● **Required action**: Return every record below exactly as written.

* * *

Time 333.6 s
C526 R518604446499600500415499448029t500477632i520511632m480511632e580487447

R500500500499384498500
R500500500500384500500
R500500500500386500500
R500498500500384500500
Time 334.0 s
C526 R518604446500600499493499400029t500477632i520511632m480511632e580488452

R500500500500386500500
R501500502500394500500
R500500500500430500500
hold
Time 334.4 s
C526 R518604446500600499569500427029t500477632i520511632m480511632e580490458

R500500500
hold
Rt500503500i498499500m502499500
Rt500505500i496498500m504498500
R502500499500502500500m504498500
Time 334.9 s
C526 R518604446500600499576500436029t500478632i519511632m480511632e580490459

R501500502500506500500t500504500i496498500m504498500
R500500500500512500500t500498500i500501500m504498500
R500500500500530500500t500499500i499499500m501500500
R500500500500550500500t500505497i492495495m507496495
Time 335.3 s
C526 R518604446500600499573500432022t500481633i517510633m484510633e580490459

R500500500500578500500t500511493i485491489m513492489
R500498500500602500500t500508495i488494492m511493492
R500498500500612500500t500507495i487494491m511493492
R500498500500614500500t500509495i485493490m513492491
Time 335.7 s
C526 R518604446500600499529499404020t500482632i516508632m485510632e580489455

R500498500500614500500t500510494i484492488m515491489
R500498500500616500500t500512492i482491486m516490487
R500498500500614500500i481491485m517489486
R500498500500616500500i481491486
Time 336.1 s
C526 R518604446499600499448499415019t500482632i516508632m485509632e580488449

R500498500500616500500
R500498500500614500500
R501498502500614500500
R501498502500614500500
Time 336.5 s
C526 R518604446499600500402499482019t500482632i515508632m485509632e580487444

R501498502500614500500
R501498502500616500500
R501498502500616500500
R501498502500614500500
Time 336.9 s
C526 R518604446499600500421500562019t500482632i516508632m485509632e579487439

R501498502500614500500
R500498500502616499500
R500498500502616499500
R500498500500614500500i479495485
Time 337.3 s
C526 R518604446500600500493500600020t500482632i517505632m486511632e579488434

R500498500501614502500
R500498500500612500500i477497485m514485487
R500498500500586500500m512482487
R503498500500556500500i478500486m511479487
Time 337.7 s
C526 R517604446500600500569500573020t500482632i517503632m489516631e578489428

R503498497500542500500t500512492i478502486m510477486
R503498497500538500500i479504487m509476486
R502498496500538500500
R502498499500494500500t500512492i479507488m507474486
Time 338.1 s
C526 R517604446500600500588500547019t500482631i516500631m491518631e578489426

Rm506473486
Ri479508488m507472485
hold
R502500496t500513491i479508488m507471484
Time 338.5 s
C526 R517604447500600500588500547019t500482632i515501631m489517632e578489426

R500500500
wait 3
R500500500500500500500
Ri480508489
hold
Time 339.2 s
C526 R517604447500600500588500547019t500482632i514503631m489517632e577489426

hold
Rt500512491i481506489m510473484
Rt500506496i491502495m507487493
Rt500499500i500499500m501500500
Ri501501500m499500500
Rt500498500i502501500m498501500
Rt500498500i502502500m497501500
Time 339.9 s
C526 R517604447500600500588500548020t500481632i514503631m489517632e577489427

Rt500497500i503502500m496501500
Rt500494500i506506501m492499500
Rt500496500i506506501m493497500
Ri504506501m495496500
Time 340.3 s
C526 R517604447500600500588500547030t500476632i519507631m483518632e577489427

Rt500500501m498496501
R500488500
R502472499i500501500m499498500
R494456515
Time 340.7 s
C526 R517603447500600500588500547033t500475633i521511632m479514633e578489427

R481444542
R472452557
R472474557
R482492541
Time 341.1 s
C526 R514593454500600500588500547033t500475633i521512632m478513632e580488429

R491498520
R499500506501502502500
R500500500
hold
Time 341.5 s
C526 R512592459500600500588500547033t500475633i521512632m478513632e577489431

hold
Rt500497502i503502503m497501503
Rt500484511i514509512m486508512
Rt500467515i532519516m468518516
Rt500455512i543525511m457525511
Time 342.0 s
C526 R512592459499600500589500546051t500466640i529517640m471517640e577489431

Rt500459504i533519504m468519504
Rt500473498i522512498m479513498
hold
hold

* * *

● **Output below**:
Time 333.6 s
C526 R518604446499600500415499448029t500477632i520511632m480511632e580487447

R500500500499384498500
R500500500500384500500
R500500500500386500500
R500498500500384500500
Time 334.0 s
C526 R518604446500600499493499400029t500477632i520511632m480511632e580488452

R500500500500386500500
R501500502500394500500
R500500500500430500500
hold
Time 334.4 s
C526 R518604446500600499569500427029t500477632i520511632m480511632e580490458

R500500500
hold
Rt500503500i498499500m502499500
Rt500505500i496498500m504498500
R502500499500502500500m504498500
Time 334.9 s
C526 R518604446500600499576500436029t500478632i519511632m480511632e580490459

R501500502500506500500t500504500i496498500m504498500
R500500500500512500500t500498500i500501500m504498500
R500500500500530500500t500499500i499499500m501500500
R500500500500550500500t500505497i492495495m507496495
Time 335.3 s
C526 R518604446500600499573500432022t500481633i517510633m484510633e580490459

R500500500500578500500t500511493i485491489m513492489
R500498500500602500500t500508495i488494492m511493492
R500498500500612500500t500507495i487494491m511493492
R500498500500614500500t500509495i485493490m513492491
Time 335.7 s
C526 R518604446500600499529499404020t500482632i516508632m485510632e580489455

R500498500500614500500t500510494i484492488m515491489
R500498500500616500500t500512492i482491486m516490487
R500498500500614500500i481491485m517489486
R500498500500616500500i481491486
Time 336.1 s
C526 R518604446499600499448499415019t500482632i516508632m485509632e580488449

R500498500500616500500
R500498500500614500500
R501498502500614500500
R501498502500614500500
Time 336.5 s
C526 R518604446499600500402499482019t500482632i515508632m485509632e580487444

R501498502500614500500
R501498502500616500500
R501498502500616500500
R501498502500614500500
Time 336.9 s
C526 R518604446499600500421500562019t500482632i516508632m485509632e579487439

R501498502500614500500
R500498500502616499500
R500498500502616499500
R500498500500614500500i479495485
Time 337.3 s
C526 R518604446500600500493500600020t500482632i517505632m486511632e579488434

R500498500501614502500
R500498500500612500500i477497485m514485487
R500498500500586500500m512482487
R503498500500556500500i478500486m511479487
Time 337.7 s
C526 R517604446500600500569500573020t500482632i517503632m489516631e578489428

R503498497500542500500t500512492i478502486m510477486
R503498497500538500500i479504487m509476486
R502498496500538500500
R502498499500494500500t500512492i479507488m507474486
Time 338.1 s
C526 R517604446500600500588500547019t500482631i516500631m491518631e578489426

Rm506473486
Ri479508488m507472485
hold
R502500496t500513491i479508488m507471484
Time 338.5 s
C526 R517604447500600500588500547019t500482632i515501631m489517632e578489426

R500500500
wait 3
R500500500500500500500
Ri480508489
hold
Time 339.2 s
C526 R517604447500600500588500547019t500482632i514503631m489517632e577489426

hold
Rt500512491i481506489m510473484
Rt500506496i491502495m507487493
Rt500499500i500499500m501500500
Ri501501500m499500500
Rt500498500i502501500m498501500
Rt500498500i502502500m497501500
Time 339.9 s
C526 R517604447500600500588500548020t500481632i514503631m489517632e577489427

Rt500497500i503502500m496501500
Rt500494500i506506501m492499500
Rt500496500i506506501m493497500
Ri504506501m495496500
Time 340.3 s
C526 R517604447500600500588500547030t500476632i519507631m483518632e577489427

Rt500500501m498496501
R500488500
R502472499i500501500m499498500
R494456515
Time 340.7 s
C526 R517603447500600500588500547033t500475633i521511632m479514633e578489427

R481444542
R472452557
R472474557
R482492541
Time 341.1 s
C526 R514593454500600500588500547033t500475633i521512632m478513632e580488429

R491498520
R499500506501502502500
R500500500
hold
Time 341.5 s
C526 R512592459500600500588500547033t500475633i521512632m478513632e577489431

hold
Rt500497502i503502503m497501503
Rt500484511i514509512m486508512
Rt500467515i532519516m468518516
Rt500455512i543525511m457525511
Time 342.0 s
C526 R512592459499600500589500546051t500466640i529517640m471517640e577489431

Rt500459504i533519504m468519504
Rt500473498i522512498m479513498
hold
hold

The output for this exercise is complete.